体に捻りを加え、右手の剣を大きく後ろに振りかぶる。狙いは首の後ろ、天井から液体を受ける場所だ。天井からの補充はいつも同じ所に受けているよな。何故かマネキンたちが妨害しようとせず、下で右往左往しているが好都合。このまま決める!
振りかぶった剣を思いっ切り投げつける。放たれた剣はスキルの光を纏って弾丸のように一直線に突き進む。マネキンがその身を盾にしようとも間に合わず、そして狙い通りに狼の首の後ろを貫いた。
しかし、ボスの意地か誇りか。狼は首を貫かれてなお、斃れることはなかった。その首からはおびただしい量のダメージエフェクトを溢れさせていても、その目にはまだやれるとばかりに戦意が迸る。崩れかけた四肢を奮い立たせるように遠吠えを上げ、自らを追い込んだ敵手がいた天井を見上げる。そして、敵手を歓迎すべく逆立てていた針がその動きを止める。
当然だろう。そこに、
ああ、わかっていたとも。信頼していたとも。お前がその程度で終わるわけがないと。心臓を貫かれようが首を落とされようが、最期まで牙をもって敵を切り裂く。そんな奴だと確信していた。
だから俺は剣を投げた直後、すぐさま行動に移した。頭が下を向いた状態で天井を蹴りつける。上下反転の状態で地面に自ら加速して落ち、剣の着弾と共に五点着地で衝撃を分散させる。その後、すぐさま狼の下に潜り込んだ。

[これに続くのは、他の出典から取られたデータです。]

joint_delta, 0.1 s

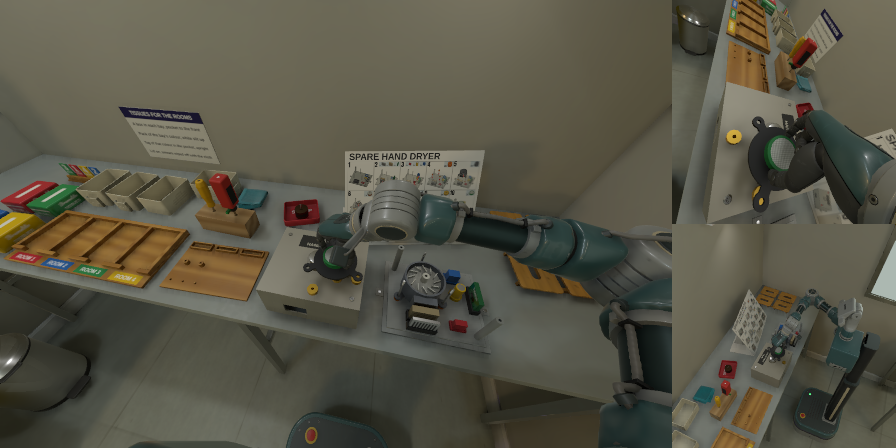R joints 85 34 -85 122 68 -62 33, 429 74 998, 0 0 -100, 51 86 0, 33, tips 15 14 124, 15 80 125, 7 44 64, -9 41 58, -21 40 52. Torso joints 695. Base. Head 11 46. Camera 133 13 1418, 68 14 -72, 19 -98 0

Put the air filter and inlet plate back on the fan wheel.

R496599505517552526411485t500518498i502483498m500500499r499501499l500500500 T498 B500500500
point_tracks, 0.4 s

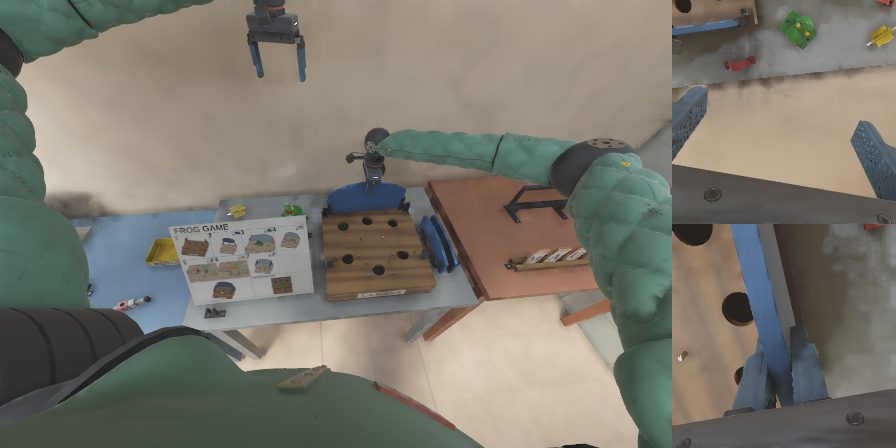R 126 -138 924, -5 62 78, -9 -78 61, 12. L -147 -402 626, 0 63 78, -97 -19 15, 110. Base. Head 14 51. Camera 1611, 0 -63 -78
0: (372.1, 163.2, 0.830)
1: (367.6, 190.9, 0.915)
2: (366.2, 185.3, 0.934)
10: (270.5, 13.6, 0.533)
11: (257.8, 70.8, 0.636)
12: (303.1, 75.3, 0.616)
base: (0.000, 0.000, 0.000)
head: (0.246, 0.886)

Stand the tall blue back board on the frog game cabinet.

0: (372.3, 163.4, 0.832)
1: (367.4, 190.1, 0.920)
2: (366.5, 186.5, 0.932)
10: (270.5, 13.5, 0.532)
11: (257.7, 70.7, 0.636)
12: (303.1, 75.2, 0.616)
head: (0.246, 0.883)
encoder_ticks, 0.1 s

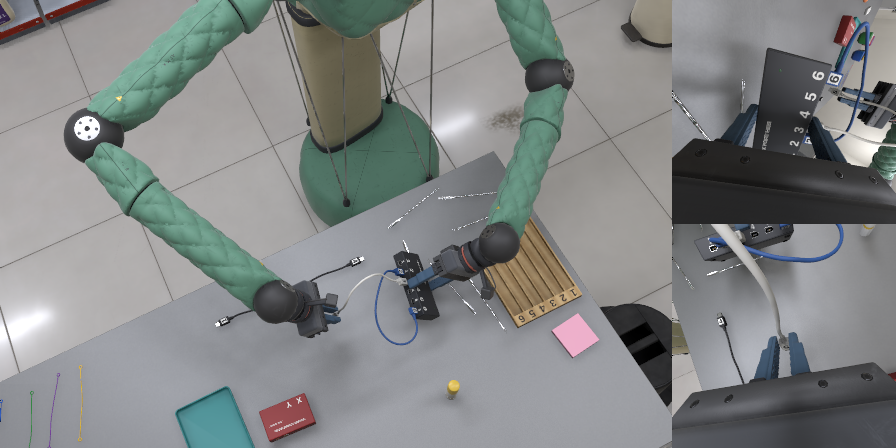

狼は俺を見失っているが、すぐさま気づくだろう。それでも出来た一瞬の隙、それを見逃さずにナイフを振るう。マネキンとの乱戦時に獲得した「技」。相手がこちらを見失っているかつ、弱点への攻撃の際に威力を上げる短刀術「技」。「レイドピアス」。
ナイフが黒い輝きに包まれ、狼の首下の弱点に炸裂する。何かが割れる音がした。直後、俺に気づいて向かってきていたマネキンがその身を止める。狼は少し硬直したのち、高らかに声を響かせ、マネキンと共にその身を爆散させた。